Download Free The Regime Change Of Kwame Nkrumah Book in PDF and EPUB Free Download. You can read online The Regime Change Of Kwame Nkrumah and write the review.

This book tells the story of Kwame Nkrumah, the first post-colonial president of an independent African country. The book utilizes previously unpublished and recently declassified IS State Department documents to give an analysis and a chronology of Nkrumah's fall. The book is written for a general audience and for academic historians and students.
The "African Nehru," Kwame Nkrumah led the 1957 revolution which ushered the state of Ghana from the colonial era to independence. This autobiography recounts the years-long dramatic struggle to gain political freedom for his people.
This study critically synthesizes and analyses the relationship between Kwame Nkrumah's politico-cultural philosophy and policies as an African-centered paradigm for the post-independence African revolution. It also argues for the relevance of his theories and politics in today's Africa.
A new biography of Ghana’s Kwame Nkrumah, one of the most influential political figures in twentieth-century African history. As the first prime minister and president of the West African state of Ghana, Kwame Nkrumah helped shape the global narrative of African decolonization. After leading Ghana to independence in 1957, Nkrumah articulated a political vision that aimed to free the country and the continent—politically, socially, economically, and culturally—from the vestiges of European colonial rule, laying the groundwork for a future in which Africans had a voice as equals on the international stage. Nkrumah spent his childhood in the maturing Gold Coast colonial state. During the interwar and wartime periods he was studying in the United States. He emerged in the postwar era as one of the foremost activists behind the 1945 Manchester Pan-African Congress and the demand for an immediate end to colonial rule. Jeffrey Ahlman’s biography plots Nkrumah’s life across several intersecting networks: colonial, postcolonial, diasporic, national, Cold War, and pan-African.
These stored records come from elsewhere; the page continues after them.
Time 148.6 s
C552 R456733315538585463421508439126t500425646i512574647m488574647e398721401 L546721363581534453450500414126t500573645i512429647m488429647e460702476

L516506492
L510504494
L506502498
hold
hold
In these contexts, Ahlman portrays Nkrumah not only as an influential political leader and thinker but also as a charismatic, dynamic, and complicated individual seeking to make sense of a world in transition.
This is the book which, when first published in 1965, caused such an uproar in the US State Department that a sharp note of protest was sent to Kwame Nkrumah and the $25million of American "aid" to Ghana was promptly cancelled.
Kwame Nkrumah, who won independence for Ghana in 1957, was the first African statesman to achieve world recognition. Nkrumah and his movement also brought about the end of independent chieftaincy--one of the most fundamental changes in the history of Ghana. Kwame Nkrumah's Convention Peoples' Party was committed not only to the rapid termination of British colonial rule but also to the elimination of chiefly power. This book is an account of Kwame Nkrumah and his government's long struggle to wrest administrative control of the Ghanaian countryside from the chiefs. Based largely upon previously unstudied documentation in Ghana, this study charts the government's frustrated attempts to democratize local government and the long and bitter campaigns mounted by many southern chiefs to resist their political marginalization. Between 1951 and the creation of the First Republic in 1960, Ghanaian governments sought to discard the chiefly principle in local government, then to weaken chieftaincy by attrition and eventually, by altering the legal basis of chieftaincy, to incorporate and control a considerably altered chieftaincy. The book demonstrates that chieftaincy was consciously and systematically reconstructed in the decade of the 1950s with implications which can still be felt in modern Ghana.